Командиршей прозвали старуху, которая распоряжалась всем в доме для бедных. Здоровье у нее было лучше и сил больше, чем у остальных, а злой и властной она была как мачеха в сказке, поэтому она всеми командовала как хотела. Эмиль никогда бы этого не допустил, будь он уже председателем сельской управы, но пока он был, к сожалению, всего лишь маленьким мальчиком и никак не мог поставить на место Командиршу. Прадедушка Альфреда очень обижался на Командиршу, да и все остальные тоже, но приходилось терпеть.

— Она ходит среди нас, как волк в овчарне, и все рычит, — жаловался Стулле Йоке.

Он казался странным, говорил торжественно, будто речь держал, но был очень добрым, и Альфред его любил. Жители приюта никогда не ели досыта, и мама Эмиля их всех очень жалела.

— Бедняги! Обязательно пошлю им гостинцев к Рождеству, — сказала она.

И за несколько дней до Рождества Эмиль и Ида отправились по заснеженной дороге к дому для бедных, с трудом волоча большую корзину, до краев набитую снедью. Чего там только не было! И колбаса, и студень, и окорок, и сдобные булки, и пряники, и свечи, и даже маленькая табакерка с табаком для Стулле Йоке.

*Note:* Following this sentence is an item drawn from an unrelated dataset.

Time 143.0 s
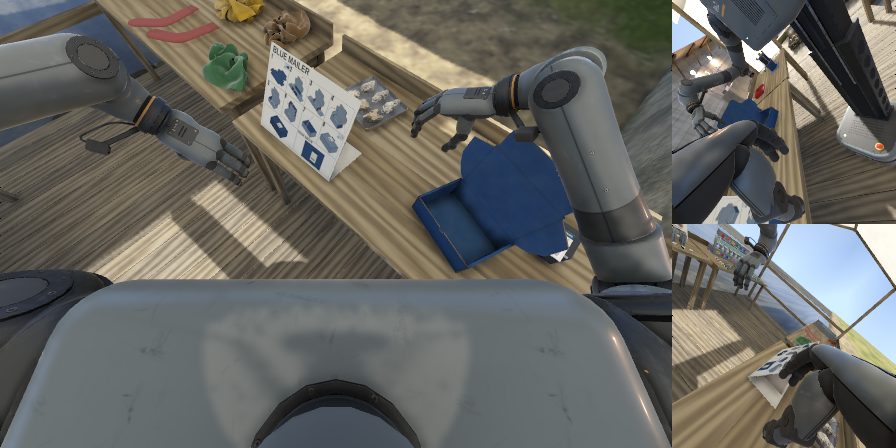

Лишь тот, кому приходилось голодать, может себе представить, как обрадовались старики и старухи, когда появились Эмиль и Ида с большой корзиной. Но только они хотели приняться за еду — и Стулле Йоке, и Калле Спадер, и Иохан Эт, и… одним словом, все, — как Командирша заявила:

— До Рождества никто ничего не получит. И ни у кого не хватило смелости возразить. Эмиль и Ида отправились домой. На хуторе Катхульт настроение было в тот день праздничное, и на следующий день тоже. Эмиль с Идой играли хлопушками, и в Катхульте царили мир и веселье. Потом папа и мама Эмиля собрались в гости на хутор Скорпхульт, расположенный по ту сторону леса. Все в Леннеберге знали, каким озорником был Эмиль, потому Свенсонов пригласили без детей.

— Ну и наплевать, — обиженно заявил Эмиль. — Тем хуже для них. Они рискуют вообще никогда со мной не познакомиться.

— И со мной тоже, — подхватила Ида.

Сперва было решено оставить дома Лину, чтобы она присмотрела за детьми. Но Лина с раннего утра канючила, все твердила, что ей надо проведать мать, которая живет неподалеку от Скорпхульта. Лина, видно, сообразила, что раз они все равно едут в ту сторону, ей стоит этим воспользоваться и прокатиться на санях.